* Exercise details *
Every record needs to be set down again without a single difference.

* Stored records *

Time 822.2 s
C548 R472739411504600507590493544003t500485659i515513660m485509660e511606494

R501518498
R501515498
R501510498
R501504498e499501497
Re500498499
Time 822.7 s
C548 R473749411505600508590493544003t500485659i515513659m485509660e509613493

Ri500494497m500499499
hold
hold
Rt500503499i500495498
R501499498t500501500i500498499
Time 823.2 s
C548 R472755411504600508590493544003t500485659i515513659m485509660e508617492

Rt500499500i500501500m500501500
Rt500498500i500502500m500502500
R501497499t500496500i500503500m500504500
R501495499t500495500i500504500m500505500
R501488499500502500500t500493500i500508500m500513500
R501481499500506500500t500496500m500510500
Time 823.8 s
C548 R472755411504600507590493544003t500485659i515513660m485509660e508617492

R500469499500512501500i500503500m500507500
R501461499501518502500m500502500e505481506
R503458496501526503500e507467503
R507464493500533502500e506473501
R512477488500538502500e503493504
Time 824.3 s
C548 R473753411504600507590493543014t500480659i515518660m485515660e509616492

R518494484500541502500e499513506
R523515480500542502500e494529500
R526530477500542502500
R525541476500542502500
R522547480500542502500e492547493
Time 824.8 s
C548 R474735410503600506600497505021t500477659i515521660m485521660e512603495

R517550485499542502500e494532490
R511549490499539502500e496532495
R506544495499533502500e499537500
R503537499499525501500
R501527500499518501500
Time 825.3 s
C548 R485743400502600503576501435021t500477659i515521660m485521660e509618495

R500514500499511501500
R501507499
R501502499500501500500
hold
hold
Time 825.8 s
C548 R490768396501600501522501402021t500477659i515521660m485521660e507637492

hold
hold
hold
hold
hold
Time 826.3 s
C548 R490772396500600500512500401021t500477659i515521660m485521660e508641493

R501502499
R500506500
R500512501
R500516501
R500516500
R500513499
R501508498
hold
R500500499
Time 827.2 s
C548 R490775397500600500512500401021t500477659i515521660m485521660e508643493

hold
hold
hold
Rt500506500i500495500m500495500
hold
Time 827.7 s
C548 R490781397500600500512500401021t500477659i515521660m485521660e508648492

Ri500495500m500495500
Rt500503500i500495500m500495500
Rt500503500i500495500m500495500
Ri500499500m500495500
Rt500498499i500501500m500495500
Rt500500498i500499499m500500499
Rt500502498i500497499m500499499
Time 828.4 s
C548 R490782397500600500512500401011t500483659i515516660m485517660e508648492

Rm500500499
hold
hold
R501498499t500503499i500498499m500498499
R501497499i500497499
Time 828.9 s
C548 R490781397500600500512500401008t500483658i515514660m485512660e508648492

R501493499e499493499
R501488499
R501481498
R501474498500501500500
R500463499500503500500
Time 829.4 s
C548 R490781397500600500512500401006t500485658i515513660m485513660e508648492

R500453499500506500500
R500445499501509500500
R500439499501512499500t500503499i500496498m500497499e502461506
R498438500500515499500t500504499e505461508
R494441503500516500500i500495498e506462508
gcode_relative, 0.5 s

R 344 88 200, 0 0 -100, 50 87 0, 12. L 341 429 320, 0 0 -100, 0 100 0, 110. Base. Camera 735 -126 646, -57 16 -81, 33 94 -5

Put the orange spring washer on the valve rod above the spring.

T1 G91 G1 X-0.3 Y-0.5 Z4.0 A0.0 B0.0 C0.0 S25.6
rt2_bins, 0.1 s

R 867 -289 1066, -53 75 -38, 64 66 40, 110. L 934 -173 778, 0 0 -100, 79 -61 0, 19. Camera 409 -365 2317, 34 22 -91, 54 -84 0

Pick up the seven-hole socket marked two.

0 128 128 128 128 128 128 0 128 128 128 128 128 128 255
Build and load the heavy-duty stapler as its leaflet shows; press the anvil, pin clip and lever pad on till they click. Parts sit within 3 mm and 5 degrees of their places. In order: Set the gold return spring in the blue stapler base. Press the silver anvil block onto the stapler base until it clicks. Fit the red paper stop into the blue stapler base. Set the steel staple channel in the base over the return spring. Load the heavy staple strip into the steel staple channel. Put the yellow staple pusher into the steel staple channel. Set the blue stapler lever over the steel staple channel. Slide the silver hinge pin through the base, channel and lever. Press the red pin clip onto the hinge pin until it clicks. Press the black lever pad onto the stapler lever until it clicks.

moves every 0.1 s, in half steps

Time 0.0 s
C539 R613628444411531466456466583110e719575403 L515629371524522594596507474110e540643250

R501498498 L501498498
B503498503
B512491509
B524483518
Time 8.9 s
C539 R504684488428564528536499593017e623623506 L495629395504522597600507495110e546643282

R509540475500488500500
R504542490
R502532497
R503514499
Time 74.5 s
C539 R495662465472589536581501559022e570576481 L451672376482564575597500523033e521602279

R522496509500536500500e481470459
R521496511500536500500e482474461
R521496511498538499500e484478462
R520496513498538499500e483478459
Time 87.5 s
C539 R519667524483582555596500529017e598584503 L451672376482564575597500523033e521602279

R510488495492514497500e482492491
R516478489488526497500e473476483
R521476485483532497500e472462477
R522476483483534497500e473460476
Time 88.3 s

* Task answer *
Time 822.2 s
C548 R472739411504600507590493544003t500485659i515513660m485509660e511606494

R501518498
R501515498
R501510498
R501504498e499501497
Re500498499
Time 822.7 s
C548 R473749411505600508590493544003t500485659i515513659m485509660e509613493

Ri500494497m500499499
hold
hold
Rt500503499i500495498
R501499498t500501500i500498499
Time 823.2 s
C548 R472755411504600508590493544003t500485659i515513659m485509660e508617492

Rt500499500i500501500m500501500
Rt500498500i500502500m500502500
R501497499t500496500i500503500m500504500
R501495499t500495500i500504500m500505500
R501488499500502500500t500493500i500508500m500513500
R501481499500506500500t500496500m500510500
Time 823.8 s
C548 R472755411504600507590493544003t500485659i515513660m485509660e508617492

R500469499500512501500i500503500m500507500
R501461499501518502500m500502500e505481506
R503458496501526503500e507467503
R507464493500533502500e506473501
R512477488500538502500e503493504
Time 824.3 s
C548 R473753411504600507590493543014t500480659i515518660m485515660e509616492

R518494484500541502500e499513506
R523515480500542502500e494529500
R526530477500542502500
R525541476500542502500
R522547480500542502500e492547493
Time 824.8 s
C548 R474735410503600506600497505021t500477659i515521660m485521660e512603495

R517550485499542502500e494532490
R511549490499539502500e496532495
R506544495499533502500e499537500
R503537499499525501500
R501527500499518501500
Time 825.3 s
C548 R485743400502600503576501435021t500477659i515521660m485521660e509618495

R500514500499511501500
R501507499
R501502499500501500500
hold
hold
Time 825.8 s
C548 R490768396501600501522501402021t500477659i515521660m485521660e507637492

hold
hold
hold
hold
hold
Time 826.3 s
C548 R490772396500600500512500401021t500477659i515521660m485521660e508641493

R501502499
R500506500
R500512501
R500516501
R500516500
R500513499
R501508498
hold
R500500499
Time 827.2 s
C548 R490775397500600500512500401021t500477659i515521660m485521660e508643493

hold
hold
hold
Rt500506500i500495500m500495500
hold
Time 827.7 s
C548 R490781397500600500512500401021t500477659i515521660m485521660e508648492

Ri500495500m500495500
Rt500503500i500495500m500495500
Rt500503500i500495500m500495500
Ri500499500m500495500
Rt500498499i500501500m500495500
Rt500500498i500499499m500500499
Rt500502498i500497499m500499499
Time 828.4 s
C548 R490782397500600500512500401011t500483659i515516660m485517660e508648492

Rm500500499
hold
hold
R501498499t500503499i500498499m500498499
R501497499i500497499
Time 828.9 s
C548 R490781397500600500512500401008t500483658i515514660m485512660e508648492

R501493499e499493499
R501488499
R501481498
R501474498500501500500
R500463499500503500500
Time 829.4 s
C548 R490781397500600500512500401006t500485658i515513660m485513660e508648492

R500453499500506500500
R500445499501509500500
R500439499501512499500t500503499i500496498m500497499e502461506
R498438500500515499500t500504499e505461508
R494441503500516500500i500495498e506462508
gcode_relative, 0.5 s

R 344 88 200, 0 0 -100, 50 87 0, 12. L 341 429 320, 0 0 -100, 0 100 0, 110. Base. Camera 735 -126 646, -57 16 -81, 33 94 -5

Put the orange spring washer on the valve rod above the spring.

T1 G91 G1 X-0.3 Y-0.5 Z4.0 A0.0 B0.0 C0.0 S25.6
rt2_bins, 0.1 s

R 867 -289 1066, -53 75 -38, 64 66 40, 110. L 934 -173 778, 0 0 -100, 79 -61 0, 19. Camera 409 -365 2317, 34 22 -91, 54 -84 0

Pick up the seven-hole socket marked two.

0 128 128 128 128 128 128 0 128 128 128 128 128 128 255
Build and load the heavy-duty stapler as its leaflet shows; press the anvil, pin clip and lever pad on till they click. Parts sit within 3 mm and 5 degrees of their places. In order: Set the gold return spring in the blue stapler base. Press the silver anvil block onto the stapler base until it clicks. Fit the red paper stop into the blue stapler base. Set the steel staple channel in the base over the return spring. Load the heavy staple strip into the steel staple channel. Put the yellow staple pusher into the steel staple channel. Set the blue stapler lever over the steel staple channel. Slide the silver hinge pin through the base, channel and lever. Press the red pin clip onto the hinge pin until it clicks. Press the black lever pad onto the stapler lever until it clicks.

moves every 0.1 s, in half steps

Time 0.0 s
C539 R613628444411531466456466583110e719575403 L515629371524522594596507474110e540643250

R501498498 L501498498
B503498503
B512491509
B524483518
Time 8.9 s
C539 R504684488428564528536499593017e623623506 L495629395504522597600507495110e546643282

R509540475500488500500
R504542490
R502532497
R503514499
Time 74.5 s
C539 R495662465472589536581501559022e570576481 L451672376482564575597500523033e521602279

R522496509500536500500e481470459
R521496511500536500500e482474461
R521496511498538499500e484478462
R520496513498538499500e483478459
Time 87.5 s
C539 R519667524483582555596500529017e598584503 L451672376482564575597500523033e521602279

R510488495492514497500e482492491
R516478489488526497500e473476483
R521476485483532497500e472462477
R522476483483534497500e473460476
Time 88.3 s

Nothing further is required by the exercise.